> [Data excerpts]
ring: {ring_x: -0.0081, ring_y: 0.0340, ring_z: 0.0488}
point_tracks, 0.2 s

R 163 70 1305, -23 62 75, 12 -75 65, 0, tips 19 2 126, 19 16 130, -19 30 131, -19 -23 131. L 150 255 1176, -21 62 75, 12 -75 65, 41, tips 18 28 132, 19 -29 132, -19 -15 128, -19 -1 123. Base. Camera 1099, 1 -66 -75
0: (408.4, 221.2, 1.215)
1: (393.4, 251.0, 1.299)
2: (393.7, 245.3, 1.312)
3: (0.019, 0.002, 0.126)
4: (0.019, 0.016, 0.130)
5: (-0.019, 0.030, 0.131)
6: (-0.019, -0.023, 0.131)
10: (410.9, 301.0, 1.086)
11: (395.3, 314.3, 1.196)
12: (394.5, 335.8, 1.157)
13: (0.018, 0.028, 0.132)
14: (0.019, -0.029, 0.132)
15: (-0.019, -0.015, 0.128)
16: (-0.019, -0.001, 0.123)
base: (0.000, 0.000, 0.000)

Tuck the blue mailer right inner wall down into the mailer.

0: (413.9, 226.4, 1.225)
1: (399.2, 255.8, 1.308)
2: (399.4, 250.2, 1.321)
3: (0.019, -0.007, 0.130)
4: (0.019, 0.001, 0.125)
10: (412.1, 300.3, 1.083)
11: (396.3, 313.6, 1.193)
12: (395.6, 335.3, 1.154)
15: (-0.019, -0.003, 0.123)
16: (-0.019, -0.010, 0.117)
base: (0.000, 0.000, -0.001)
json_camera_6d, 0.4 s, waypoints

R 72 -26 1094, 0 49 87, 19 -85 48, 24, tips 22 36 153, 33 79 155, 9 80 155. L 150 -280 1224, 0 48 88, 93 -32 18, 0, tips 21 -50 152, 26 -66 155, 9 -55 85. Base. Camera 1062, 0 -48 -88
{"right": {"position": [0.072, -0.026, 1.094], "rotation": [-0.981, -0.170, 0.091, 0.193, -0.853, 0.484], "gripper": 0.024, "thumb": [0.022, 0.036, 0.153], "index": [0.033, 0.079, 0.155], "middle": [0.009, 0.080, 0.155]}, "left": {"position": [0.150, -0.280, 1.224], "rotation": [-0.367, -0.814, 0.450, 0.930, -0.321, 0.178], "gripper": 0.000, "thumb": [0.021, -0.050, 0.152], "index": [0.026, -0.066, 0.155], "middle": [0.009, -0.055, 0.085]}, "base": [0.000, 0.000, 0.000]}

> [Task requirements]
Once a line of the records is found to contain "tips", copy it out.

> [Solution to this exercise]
R 163 70 1305, -23 62 75, 12 -75 65, 0, tips 19 2 126, 19 16 130, -19 30 131, -19 -23 131. L 150 255 1176, -21 62 75, 12 -75 65, 41, tips 18 28 132, 19 -29 132, -19 -15 128, -19 -1 123. Base. Camera 1099, 1 -66 -75
R 72 -26 1094, 0 49 87, 19 -85 48, 24, tips 22 36 153, 33 79 155, 9 80 155. L 150 -280 1224, 0 48 88, 93 -32 18, 0, tips 21 -50 152, 26 -66 155, 9 -55 85. Base. Camera 1062, 0 -48 -88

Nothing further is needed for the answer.